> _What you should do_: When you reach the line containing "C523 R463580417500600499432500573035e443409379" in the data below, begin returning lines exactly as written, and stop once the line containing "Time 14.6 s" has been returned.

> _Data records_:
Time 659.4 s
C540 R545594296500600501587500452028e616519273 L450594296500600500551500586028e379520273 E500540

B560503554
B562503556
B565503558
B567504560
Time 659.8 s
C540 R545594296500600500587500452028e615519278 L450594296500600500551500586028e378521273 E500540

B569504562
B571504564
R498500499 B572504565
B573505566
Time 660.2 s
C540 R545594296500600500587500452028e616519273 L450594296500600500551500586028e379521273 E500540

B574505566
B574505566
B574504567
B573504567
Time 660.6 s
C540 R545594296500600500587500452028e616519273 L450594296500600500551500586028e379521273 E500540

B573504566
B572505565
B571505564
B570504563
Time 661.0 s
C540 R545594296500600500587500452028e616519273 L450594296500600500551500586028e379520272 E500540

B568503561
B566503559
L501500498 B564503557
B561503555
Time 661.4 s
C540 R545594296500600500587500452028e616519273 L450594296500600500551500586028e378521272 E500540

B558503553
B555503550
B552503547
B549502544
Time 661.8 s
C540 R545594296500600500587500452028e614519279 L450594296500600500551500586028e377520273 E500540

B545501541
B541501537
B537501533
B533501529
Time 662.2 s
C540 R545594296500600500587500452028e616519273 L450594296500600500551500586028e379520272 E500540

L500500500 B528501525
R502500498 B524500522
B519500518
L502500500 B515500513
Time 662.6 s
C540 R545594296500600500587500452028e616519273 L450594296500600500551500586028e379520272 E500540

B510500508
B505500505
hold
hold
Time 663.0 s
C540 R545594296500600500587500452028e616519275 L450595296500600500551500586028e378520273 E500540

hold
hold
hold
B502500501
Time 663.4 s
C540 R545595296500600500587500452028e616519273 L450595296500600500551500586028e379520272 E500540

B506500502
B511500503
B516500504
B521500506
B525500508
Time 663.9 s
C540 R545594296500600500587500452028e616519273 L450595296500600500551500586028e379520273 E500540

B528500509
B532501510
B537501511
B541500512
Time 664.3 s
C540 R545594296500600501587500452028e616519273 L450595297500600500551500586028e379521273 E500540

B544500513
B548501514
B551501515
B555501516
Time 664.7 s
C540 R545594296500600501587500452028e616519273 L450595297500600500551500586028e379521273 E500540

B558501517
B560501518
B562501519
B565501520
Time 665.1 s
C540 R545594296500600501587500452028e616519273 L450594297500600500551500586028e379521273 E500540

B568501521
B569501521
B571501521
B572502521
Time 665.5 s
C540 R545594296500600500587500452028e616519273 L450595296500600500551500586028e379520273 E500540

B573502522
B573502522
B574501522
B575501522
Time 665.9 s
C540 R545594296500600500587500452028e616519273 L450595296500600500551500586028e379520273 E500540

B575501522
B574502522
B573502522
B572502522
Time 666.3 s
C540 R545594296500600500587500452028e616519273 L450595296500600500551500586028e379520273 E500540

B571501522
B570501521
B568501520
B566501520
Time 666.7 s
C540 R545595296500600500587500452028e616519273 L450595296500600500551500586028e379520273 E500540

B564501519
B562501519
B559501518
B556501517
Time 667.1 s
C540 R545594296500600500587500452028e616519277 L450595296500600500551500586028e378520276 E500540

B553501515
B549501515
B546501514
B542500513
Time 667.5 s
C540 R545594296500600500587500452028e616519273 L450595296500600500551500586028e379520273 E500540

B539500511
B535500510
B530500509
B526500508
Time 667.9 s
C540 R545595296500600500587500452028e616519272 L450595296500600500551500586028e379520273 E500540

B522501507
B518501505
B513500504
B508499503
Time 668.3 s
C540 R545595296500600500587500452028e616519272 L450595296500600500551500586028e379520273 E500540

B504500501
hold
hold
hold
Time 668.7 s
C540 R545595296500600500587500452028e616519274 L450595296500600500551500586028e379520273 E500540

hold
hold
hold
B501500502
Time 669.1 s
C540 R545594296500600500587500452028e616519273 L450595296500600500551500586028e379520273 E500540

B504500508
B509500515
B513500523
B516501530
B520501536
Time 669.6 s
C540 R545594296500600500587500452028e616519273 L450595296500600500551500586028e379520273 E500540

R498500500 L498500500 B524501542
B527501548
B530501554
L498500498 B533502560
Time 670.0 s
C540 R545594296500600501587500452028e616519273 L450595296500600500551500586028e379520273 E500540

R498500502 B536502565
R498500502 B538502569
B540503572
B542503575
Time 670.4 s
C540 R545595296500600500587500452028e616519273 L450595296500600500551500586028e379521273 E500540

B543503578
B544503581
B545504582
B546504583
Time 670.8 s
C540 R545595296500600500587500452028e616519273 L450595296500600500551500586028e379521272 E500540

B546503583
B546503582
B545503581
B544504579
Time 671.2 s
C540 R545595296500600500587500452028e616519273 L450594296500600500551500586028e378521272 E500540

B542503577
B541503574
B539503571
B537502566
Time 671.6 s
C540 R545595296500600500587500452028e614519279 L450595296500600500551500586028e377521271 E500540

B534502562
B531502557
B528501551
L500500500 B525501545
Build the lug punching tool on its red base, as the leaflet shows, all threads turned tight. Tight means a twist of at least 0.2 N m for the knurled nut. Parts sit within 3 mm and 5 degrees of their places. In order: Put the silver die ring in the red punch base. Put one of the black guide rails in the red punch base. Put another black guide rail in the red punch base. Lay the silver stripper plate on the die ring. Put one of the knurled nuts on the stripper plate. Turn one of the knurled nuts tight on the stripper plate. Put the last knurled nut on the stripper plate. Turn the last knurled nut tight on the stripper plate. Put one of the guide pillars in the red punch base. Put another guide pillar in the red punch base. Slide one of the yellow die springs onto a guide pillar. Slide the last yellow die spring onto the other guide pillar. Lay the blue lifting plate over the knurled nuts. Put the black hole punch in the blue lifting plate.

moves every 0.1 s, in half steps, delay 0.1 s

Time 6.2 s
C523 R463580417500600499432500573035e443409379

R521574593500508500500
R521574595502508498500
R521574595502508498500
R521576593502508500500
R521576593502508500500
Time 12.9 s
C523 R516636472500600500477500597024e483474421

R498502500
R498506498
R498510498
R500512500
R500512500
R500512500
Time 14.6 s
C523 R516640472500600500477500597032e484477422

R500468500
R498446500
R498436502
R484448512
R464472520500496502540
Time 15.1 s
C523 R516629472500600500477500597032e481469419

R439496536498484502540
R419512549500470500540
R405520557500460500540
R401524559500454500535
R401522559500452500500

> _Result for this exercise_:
C523 R463580417500600499432500573035e443409379

R521574593500508500500
R521574595502508498500
R521574595502508498500
R521576593502508500500
R521576593502508500500
Time 12.9 s
C523 R516636472500600500477500597024e483474421

R498502500
R498506498
R498510498
R500512500
R500512500
R500512500
Time 14.6 s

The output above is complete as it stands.